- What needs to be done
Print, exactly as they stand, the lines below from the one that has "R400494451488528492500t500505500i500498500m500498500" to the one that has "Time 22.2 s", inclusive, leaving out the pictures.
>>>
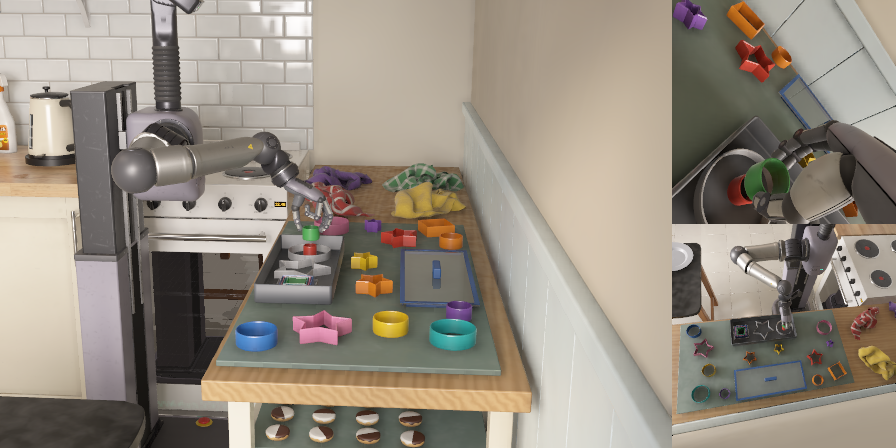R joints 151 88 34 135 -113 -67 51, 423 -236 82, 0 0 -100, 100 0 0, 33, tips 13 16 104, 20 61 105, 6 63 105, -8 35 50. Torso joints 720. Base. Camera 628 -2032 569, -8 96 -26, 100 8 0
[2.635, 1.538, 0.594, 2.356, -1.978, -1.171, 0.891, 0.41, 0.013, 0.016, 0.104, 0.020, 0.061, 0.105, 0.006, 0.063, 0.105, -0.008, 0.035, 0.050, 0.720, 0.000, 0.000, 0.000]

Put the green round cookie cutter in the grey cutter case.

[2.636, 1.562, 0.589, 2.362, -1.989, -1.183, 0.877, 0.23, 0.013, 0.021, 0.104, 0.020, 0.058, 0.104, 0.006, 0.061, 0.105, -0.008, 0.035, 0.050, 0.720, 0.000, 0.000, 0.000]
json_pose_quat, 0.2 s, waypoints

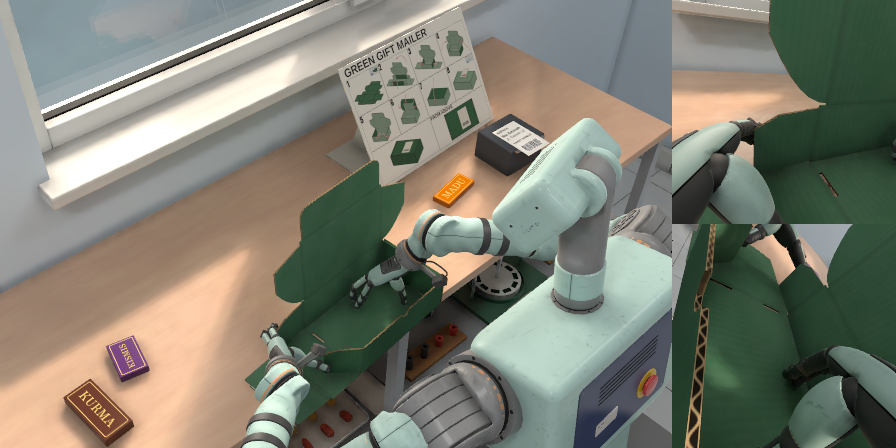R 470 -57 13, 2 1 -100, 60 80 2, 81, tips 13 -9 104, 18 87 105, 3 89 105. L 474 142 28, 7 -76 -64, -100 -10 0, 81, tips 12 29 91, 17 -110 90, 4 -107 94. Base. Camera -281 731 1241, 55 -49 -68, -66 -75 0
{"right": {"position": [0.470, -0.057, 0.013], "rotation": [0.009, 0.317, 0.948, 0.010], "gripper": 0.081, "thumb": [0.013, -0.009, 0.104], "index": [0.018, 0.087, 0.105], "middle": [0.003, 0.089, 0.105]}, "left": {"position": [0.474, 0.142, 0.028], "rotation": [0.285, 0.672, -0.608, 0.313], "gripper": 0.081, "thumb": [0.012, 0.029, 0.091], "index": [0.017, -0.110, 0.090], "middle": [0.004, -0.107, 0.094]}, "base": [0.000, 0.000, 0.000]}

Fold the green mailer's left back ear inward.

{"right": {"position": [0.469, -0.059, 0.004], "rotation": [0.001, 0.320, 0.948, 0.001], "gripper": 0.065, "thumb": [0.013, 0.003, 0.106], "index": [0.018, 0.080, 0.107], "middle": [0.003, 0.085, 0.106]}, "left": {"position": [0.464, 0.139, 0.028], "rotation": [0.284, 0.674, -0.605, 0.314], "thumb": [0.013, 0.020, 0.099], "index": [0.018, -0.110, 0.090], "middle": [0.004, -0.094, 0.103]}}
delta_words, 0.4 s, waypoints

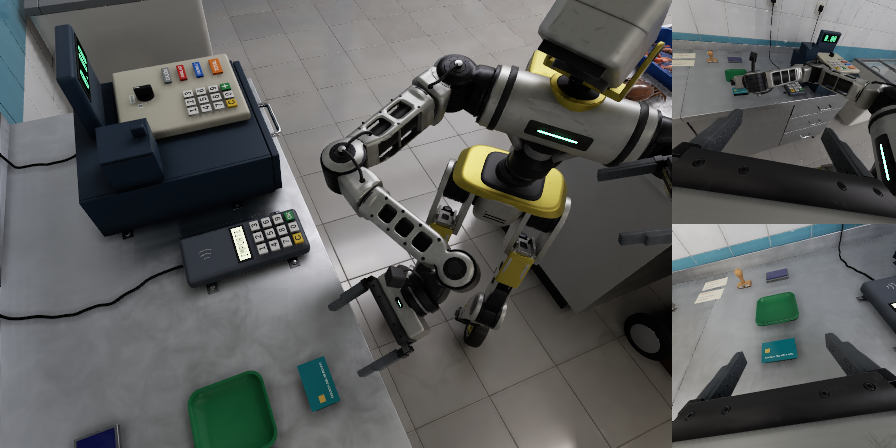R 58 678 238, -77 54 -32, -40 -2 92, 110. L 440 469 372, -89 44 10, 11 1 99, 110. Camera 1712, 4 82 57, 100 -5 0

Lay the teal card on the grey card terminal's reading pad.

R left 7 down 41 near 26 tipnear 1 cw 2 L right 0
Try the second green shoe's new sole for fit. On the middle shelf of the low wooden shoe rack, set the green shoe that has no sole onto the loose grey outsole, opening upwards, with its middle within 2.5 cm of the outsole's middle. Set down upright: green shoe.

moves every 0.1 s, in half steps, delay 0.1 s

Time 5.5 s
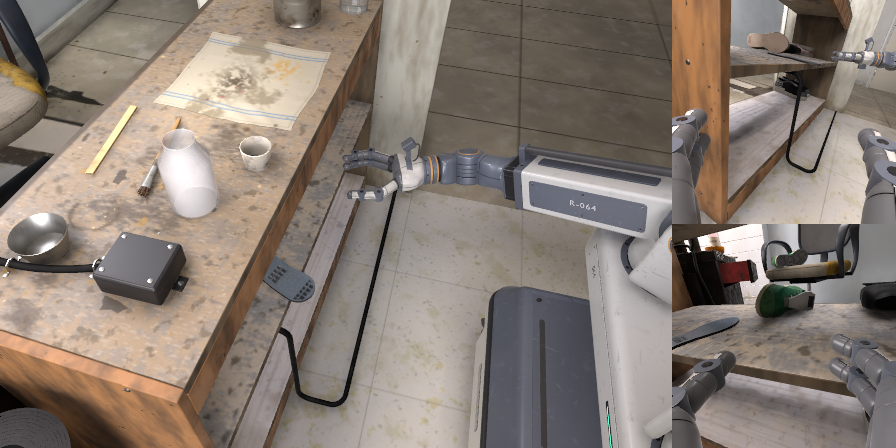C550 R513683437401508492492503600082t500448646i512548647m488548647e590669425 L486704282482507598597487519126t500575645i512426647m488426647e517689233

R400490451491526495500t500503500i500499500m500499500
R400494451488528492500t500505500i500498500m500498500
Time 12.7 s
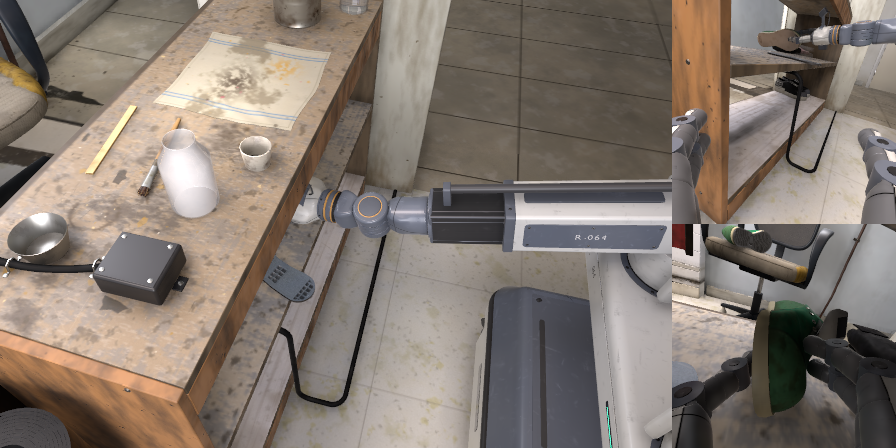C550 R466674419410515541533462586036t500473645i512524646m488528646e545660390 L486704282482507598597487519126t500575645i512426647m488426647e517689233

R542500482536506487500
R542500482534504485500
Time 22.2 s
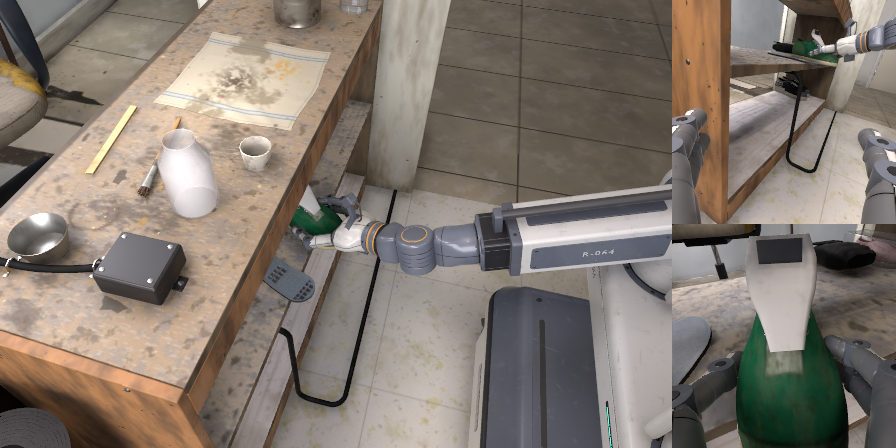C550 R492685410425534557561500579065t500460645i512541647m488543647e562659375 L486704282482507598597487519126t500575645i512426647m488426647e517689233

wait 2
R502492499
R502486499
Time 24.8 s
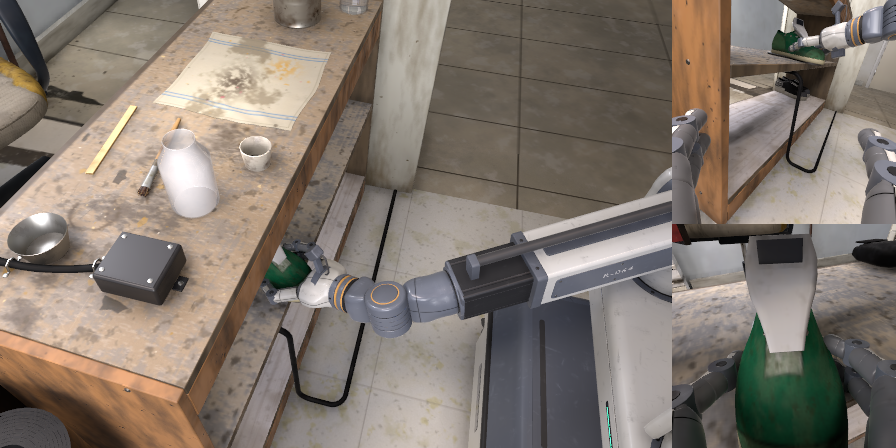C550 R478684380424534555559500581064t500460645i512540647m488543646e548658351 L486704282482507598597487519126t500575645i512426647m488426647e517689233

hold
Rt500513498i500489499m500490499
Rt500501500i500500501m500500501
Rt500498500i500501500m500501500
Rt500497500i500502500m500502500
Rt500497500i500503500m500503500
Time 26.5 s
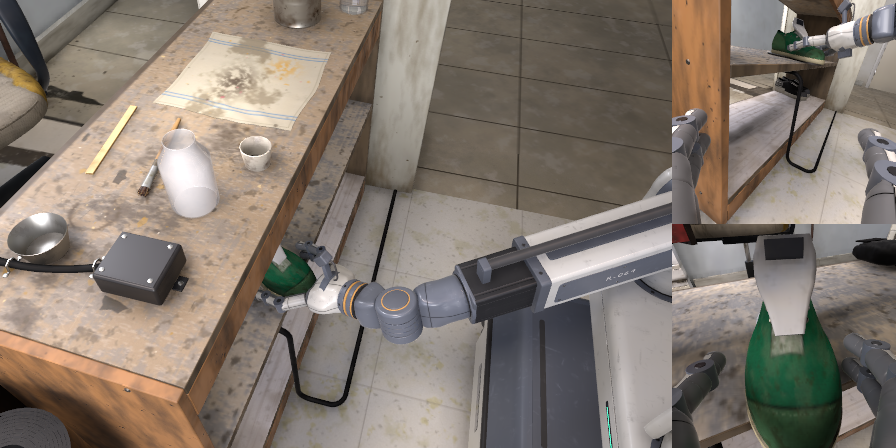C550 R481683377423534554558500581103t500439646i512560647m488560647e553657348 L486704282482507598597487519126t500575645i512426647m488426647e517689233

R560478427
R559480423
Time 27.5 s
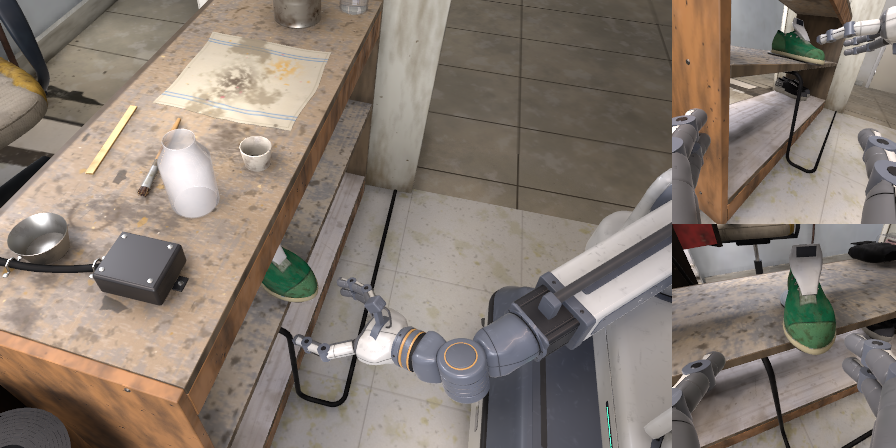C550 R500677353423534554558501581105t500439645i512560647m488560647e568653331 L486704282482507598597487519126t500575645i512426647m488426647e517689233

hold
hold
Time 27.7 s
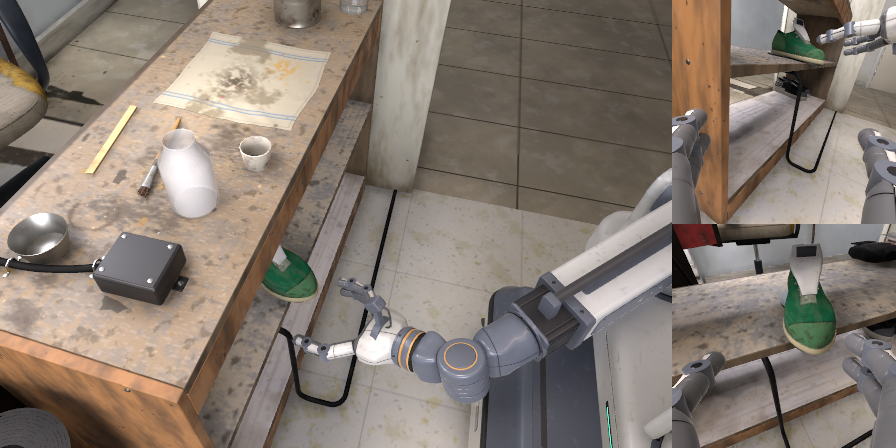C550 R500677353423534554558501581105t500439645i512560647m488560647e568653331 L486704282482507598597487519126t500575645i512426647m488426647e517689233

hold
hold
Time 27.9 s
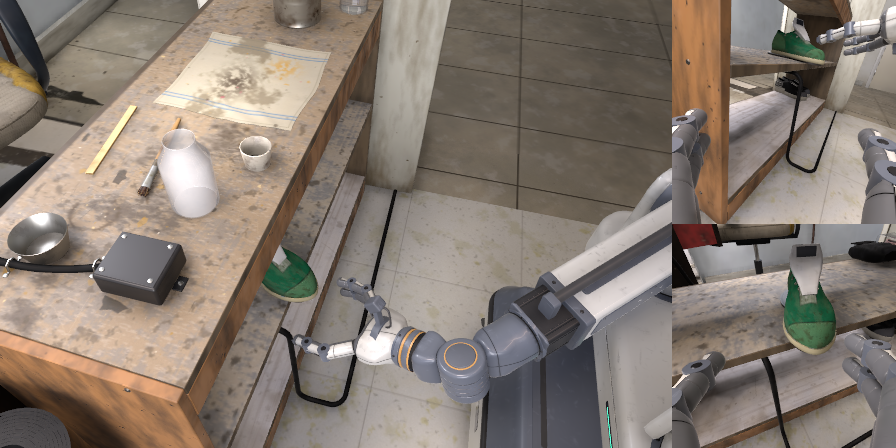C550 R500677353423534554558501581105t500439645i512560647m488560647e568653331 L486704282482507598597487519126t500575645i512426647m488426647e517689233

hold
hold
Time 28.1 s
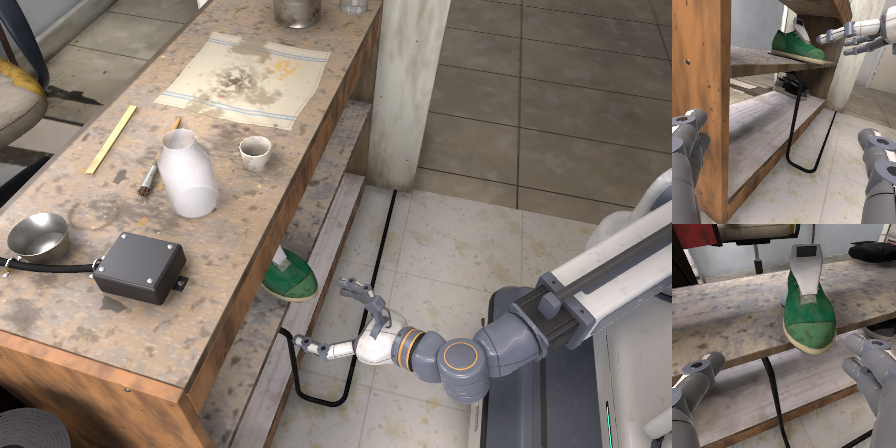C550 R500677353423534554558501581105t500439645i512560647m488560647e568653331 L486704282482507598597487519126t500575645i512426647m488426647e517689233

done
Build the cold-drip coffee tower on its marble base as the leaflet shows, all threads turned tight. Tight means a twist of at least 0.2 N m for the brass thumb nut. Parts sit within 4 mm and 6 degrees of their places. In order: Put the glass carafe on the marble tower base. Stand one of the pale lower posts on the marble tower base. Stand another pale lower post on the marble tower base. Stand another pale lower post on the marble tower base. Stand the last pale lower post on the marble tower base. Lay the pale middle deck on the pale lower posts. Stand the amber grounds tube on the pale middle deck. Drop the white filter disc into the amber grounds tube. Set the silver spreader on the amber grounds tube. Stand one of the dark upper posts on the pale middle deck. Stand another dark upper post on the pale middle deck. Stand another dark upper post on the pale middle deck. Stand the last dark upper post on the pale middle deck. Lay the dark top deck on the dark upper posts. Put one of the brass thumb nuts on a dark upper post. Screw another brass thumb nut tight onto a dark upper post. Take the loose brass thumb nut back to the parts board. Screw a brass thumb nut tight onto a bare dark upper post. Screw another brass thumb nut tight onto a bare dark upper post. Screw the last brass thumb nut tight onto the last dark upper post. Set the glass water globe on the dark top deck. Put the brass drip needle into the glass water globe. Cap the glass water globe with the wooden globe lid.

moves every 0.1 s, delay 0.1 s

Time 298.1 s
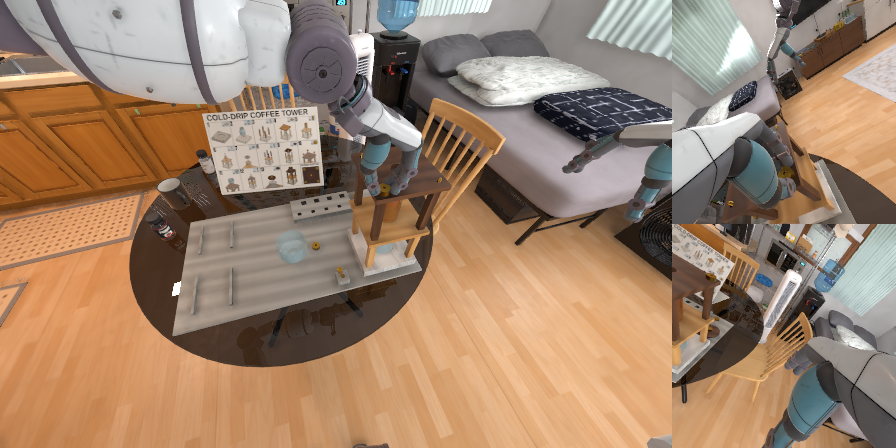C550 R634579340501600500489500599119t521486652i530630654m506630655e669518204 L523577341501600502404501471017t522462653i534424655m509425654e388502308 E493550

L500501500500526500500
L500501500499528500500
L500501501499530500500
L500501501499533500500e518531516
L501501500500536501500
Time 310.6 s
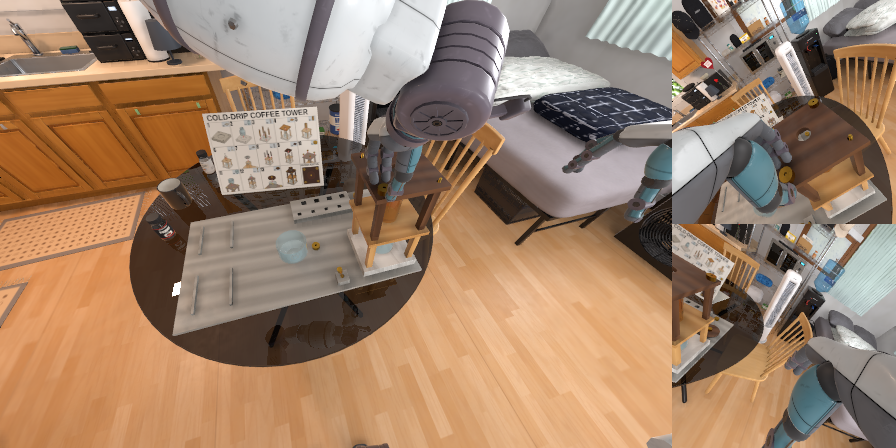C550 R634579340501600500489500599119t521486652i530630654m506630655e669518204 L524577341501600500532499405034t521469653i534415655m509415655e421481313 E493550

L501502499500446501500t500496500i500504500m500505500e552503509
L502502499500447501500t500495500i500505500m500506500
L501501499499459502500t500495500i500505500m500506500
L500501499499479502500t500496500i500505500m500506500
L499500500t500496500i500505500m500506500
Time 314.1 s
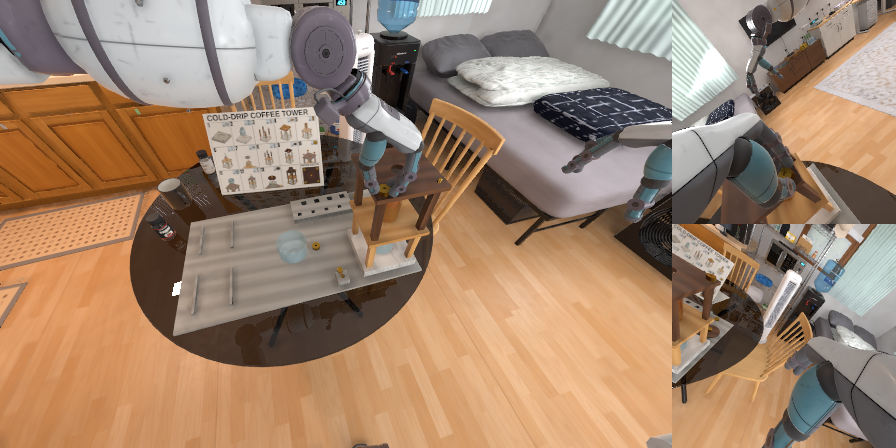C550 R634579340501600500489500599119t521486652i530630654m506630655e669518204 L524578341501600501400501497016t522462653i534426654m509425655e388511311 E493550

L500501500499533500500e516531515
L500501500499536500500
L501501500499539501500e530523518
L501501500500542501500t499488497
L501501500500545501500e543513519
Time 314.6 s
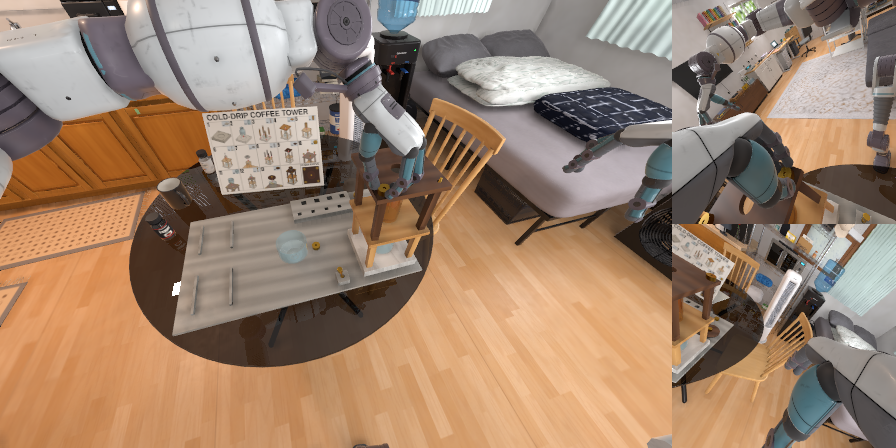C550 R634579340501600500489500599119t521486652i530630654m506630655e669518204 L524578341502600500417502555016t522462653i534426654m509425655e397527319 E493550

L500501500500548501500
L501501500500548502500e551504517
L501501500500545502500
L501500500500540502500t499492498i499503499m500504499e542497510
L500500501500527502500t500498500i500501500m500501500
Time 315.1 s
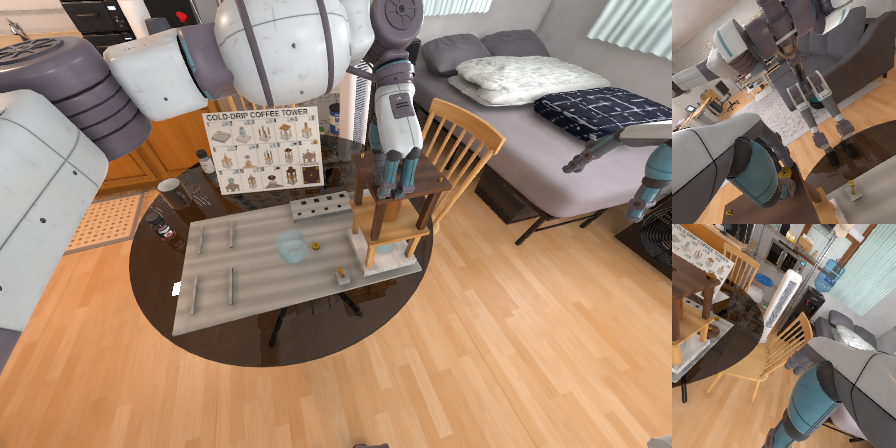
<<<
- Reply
R400494451488528492500t500505500i500498500m500498500
Time 12.7 s
C550 R466674419410515541533462586036t500473645i512524646m488528646e545660390 L486704282482507598597487519126t500575645i512426647m488426647e517689233

R542500482536506487500
R542500482534504485500
Time 22.2 s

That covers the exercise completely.